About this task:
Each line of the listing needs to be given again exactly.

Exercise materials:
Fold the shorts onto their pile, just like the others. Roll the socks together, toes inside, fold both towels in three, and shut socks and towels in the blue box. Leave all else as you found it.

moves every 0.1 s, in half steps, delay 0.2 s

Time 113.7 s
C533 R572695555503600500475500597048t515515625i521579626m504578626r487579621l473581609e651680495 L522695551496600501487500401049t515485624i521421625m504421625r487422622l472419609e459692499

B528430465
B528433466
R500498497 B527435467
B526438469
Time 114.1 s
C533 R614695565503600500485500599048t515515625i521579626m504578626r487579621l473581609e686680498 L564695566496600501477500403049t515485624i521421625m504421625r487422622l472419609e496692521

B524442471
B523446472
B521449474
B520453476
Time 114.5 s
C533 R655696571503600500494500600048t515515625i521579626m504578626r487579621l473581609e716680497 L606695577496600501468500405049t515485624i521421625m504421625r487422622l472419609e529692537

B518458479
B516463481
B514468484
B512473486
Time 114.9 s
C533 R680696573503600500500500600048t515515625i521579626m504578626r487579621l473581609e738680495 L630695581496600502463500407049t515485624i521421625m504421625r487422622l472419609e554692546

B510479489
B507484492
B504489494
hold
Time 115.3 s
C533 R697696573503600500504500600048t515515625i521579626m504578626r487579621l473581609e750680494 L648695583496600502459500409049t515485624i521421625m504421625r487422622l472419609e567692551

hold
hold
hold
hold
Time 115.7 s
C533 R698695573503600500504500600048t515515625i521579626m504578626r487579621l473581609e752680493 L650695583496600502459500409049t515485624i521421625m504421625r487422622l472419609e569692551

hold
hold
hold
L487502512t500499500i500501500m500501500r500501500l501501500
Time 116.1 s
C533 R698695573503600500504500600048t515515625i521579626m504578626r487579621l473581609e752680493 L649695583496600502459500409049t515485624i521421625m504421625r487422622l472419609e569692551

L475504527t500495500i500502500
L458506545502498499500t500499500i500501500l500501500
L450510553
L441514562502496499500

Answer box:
Fold the shorts onto their pile, just like the others. Roll the socks together, toes inside, fold both towels in three, and shut socks and towels in the blue box. Leave all else as you found it.

moves every 0.1 s, in half steps, delay 0.2 s

Time 113.7 s
C533 R572695555503600500475500597048t515515625i521579626m504578626r487579621l473581609e651680495 L522695551496600501487500401049t515485624i521421625m504421625r487422622l472419609e459692499

B528430465
B528433466
R500498497 B527435467
B526438469
Time 114.1 s
C533 R614695565503600500485500599048t515515625i521579626m504578626r487579621l473581609e686680498 L564695566496600501477500403049t515485624i521421625m504421625r487422622l472419609e496692521

B524442471
B523446472
B521449474
B520453476
Time 114.5 s
C533 R655696571503600500494500600048t515515625i521579626m504578626r487579621l473581609e716680497 L606695577496600501468500405049t515485624i521421625m504421625r487422622l472419609e529692537

B518458479
B516463481
B514468484
B512473486
Time 114.9 s
C533 R680696573503600500500500600048t515515625i521579626m504578626r487579621l473581609e738680495 L630695581496600502463500407049t515485624i521421625m504421625r487422622l472419609e554692546

B510479489
B507484492
B504489494
hold
Time 115.3 s
C533 R697696573503600500504500600048t515515625i521579626m504578626r487579621l473581609e750680494 L648695583496600502459500409049t515485624i521421625m504421625r487422622l472419609e567692551

hold
hold
hold
hold
Time 115.7 s
C533 R698695573503600500504500600048t515515625i521579626m504578626r487579621l473581609e752680493 L650695583496600502459500409049t515485624i521421625m504421625r487422622l472419609e569692551

hold
hold
hold
L487502512t500499500i500501500m500501500r500501500l501501500
Time 116.1 s
C533 R698695573503600500504500600048t515515625i521579626m504578626r487579621l473581609e752680493 L649695583496600502459500409049t515485624i521421625m504421625r487422622l472419609e569692551

L475504527t500495500i500502500
L458506545502498499500t500499500i500501500l500501500
L450510553
L441514562502496499500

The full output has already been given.